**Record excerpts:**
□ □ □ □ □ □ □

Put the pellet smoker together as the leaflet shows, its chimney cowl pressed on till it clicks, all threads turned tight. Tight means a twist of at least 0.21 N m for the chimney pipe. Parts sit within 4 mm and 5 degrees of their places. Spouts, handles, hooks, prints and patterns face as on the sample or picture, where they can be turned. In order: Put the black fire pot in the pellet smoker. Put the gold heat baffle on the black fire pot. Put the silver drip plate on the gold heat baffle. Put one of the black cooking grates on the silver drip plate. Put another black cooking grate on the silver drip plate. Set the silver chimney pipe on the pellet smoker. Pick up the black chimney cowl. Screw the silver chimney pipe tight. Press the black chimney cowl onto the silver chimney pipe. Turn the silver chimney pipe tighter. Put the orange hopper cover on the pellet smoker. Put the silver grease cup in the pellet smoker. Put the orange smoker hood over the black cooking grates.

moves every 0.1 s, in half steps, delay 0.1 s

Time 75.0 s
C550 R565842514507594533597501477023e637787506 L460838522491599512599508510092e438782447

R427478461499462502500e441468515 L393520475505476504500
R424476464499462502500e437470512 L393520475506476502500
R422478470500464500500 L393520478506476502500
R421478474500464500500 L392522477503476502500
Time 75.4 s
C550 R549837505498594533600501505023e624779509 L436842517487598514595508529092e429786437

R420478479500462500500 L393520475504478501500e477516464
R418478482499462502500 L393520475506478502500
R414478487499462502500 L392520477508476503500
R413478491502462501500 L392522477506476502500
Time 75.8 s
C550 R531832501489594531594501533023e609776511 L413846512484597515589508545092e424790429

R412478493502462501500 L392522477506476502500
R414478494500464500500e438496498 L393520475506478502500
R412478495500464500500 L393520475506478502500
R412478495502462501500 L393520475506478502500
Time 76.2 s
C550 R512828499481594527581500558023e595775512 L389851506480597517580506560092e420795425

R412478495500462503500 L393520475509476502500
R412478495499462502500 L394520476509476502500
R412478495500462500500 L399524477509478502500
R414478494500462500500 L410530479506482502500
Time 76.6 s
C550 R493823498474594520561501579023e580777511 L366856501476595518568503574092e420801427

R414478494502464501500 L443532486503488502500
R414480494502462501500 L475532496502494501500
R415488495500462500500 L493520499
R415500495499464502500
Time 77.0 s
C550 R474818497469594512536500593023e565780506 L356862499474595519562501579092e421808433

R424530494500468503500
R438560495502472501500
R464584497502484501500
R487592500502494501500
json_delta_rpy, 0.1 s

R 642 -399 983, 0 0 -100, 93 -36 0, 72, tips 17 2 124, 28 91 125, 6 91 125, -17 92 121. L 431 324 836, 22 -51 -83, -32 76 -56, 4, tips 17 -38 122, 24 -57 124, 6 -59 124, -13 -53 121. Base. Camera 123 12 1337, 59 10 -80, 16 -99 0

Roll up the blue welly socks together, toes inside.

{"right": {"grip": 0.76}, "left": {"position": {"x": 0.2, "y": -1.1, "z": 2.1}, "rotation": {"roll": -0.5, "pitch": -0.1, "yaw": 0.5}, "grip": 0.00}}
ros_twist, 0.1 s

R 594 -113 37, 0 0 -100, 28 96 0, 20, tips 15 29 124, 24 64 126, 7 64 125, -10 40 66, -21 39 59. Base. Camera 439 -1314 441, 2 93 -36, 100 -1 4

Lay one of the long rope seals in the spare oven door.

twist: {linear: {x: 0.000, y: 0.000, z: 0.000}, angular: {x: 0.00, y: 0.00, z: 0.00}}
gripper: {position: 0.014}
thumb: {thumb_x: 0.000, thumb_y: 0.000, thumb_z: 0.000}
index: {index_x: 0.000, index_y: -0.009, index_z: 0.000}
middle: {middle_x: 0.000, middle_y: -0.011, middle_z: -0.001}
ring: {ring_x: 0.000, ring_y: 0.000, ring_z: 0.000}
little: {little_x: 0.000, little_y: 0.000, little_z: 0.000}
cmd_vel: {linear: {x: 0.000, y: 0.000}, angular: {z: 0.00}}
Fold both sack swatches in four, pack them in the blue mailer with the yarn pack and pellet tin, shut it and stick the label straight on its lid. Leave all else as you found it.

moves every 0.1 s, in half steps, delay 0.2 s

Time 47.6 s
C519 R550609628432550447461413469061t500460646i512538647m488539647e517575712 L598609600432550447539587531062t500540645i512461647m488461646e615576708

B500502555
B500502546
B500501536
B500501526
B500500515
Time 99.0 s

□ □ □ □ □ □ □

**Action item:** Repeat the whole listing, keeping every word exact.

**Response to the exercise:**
Put the pellet smoker together as the leaflet shows, its chimney cowl pressed on till it clicks, all threads turned tight. Tight means a twist of at least 0.21 N m for the chimney pipe. Parts sit within 4 mm and 5 degrees of their places. Spouts, handles, hooks, prints and patterns face as on the sample or picture, where they can be turned. In order: Put the black fire pot in the pellet smoker. Put the gold heat baffle on the black fire pot. Put the silver drip plate on the gold heat baffle. Put one of the black cooking grates on the silver drip plate. Put another black cooking grate on the silver drip plate. Set the silver chimney pipe on the pellet smoker. Pick up the black chimney cowl. Screw the silver chimney pipe tight. Press the black chimney cowl onto the silver chimney pipe. Turn the silver chimney pipe tighter. Put the orange hopper cover on the pellet smoker. Put the silver grease cup in the pellet smoker. Put the orange smoker hood over the black cooking grates.

moves every 0.1 s, in half steps, delay 0.1 s

Time 75.0 s
C550 R565842514507594533597501477023e637787506 L460838522491599512599508510092e438782447

R427478461499462502500e441468515 L393520475505476504500
R424476464499462502500e437470512 L393520475506476502500
R422478470500464500500 L393520478506476502500
R421478474500464500500 L392522477503476502500
Time 75.4 s
C550 R549837505498594533600501505023e624779509 L436842517487598514595508529092e429786437

R420478479500462500500 L393520475504478501500e477516464
R418478482499462502500 L393520475506478502500
R414478487499462502500 L392520477508476503500
R413478491502462501500 L392522477506476502500
Time 75.8 s
C550 R531832501489594531594501533023e609776511 L413846512484597515589508545092e424790429

R412478493502462501500 L392522477506476502500
R414478494500464500500e438496498 L393520475506478502500
R412478495500464500500 L393520475506478502500
R412478495502462501500 L393520475506478502500
Time 76.2 s
C550 R512828499481594527581500558023e595775512 L389851506480597517580506560092e420795425

R412478495500462503500 L393520475509476502500
R412478495499462502500 L394520476509476502500
R412478495500462500500 L399524477509478502500
R414478494500462500500 L410530479506482502500
Time 76.6 s
C550 R493823498474594520561501579023e580777511 L366856501476595518568503574092e420801427

R414478494502464501500 L443532486503488502500
R414480494502462501500 L475532496502494501500
R415488495500462500500 L493520499
R415500495499464502500
Time 77.0 s
C550 R474818497469594512536500593023e565780506 L356862499474595519562501579092e421808433

R424530494500468503500
R438560495502472501500
R464584497502484501500
R487592500502494501500
json_delta_rpy, 0.1 s

R 642 -399 983, 0 0 -100, 93 -36 0, 72, tips 17 2 124, 28 91 125, 6 91 125, -17 92 121. L 431 324 836, 22 -51 -83, -32 76 -56, 4, tips 17 -38 122, 24 -57 124, 6 -59 124, -13 -53 121. Base. Camera 123 12 1337, 59 10 -80, 16 -99 0

Roll up the blue welly socks together, toes inside.

{"right": {"grip": 0.76}, "left": {"position": {"x": 0.2, "y": -1.1, "z": 2.1}, "rotation": {"roll": -0.5, "pitch": -0.1, "yaw": 0.5}, "grip": 0.00}}
ros_twist, 0.1 s

R 594 -113 37, 0 0 -100, 28 96 0, 20, tips 15 29 124, 24 64 126, 7 64 125, -10 40 66, -21 39 59. Base. Camera 439 -1314 441, 2 93 -36, 100 -1 4

Lay one of the long rope seals in the spare oven door.

twist: {linear: {x: 0.000, y: 0.000, z: 0.000}, angular: {x: 0.00, y: 0.00, z: 0.00}}
gripper: {position: 0.014}
thumb: {thumb_x: 0.000, thumb_y: 0.000, thumb_z: 0.000}
index: {index_x: 0.000, index_y: -0.009, index_z: 0.000}
middle: {middle_x: 0.000, middle_y: -0.011, middle_z: -0.001}
ring: {ring_x: 0.000, ring_y: 0.000, ring_z: 0.000}
little: {little_x: 0.000, little_y: 0.000, little_z: 0.000}
cmd_vel: {linear: {x: 0.000, y: 0.000}, angular: {z: 0.00}}
Fold both sack swatches in four, pack them in the blue mailer with the yarn pack and pellet tin, shut it and stick the label straight on its lid. Leave all else as you found it.

moves every 0.1 s, in half steps, delay 0.2 s

Time 47.6 s
C519 R550609628432550447461413469061t500460646i512538647m488539647e517575712 L598609600432550447539587531062t500540645i512461647m488461646e615576708

B500502555
B500502546
B500501536
B500501526
B500500515
Time 99.0 s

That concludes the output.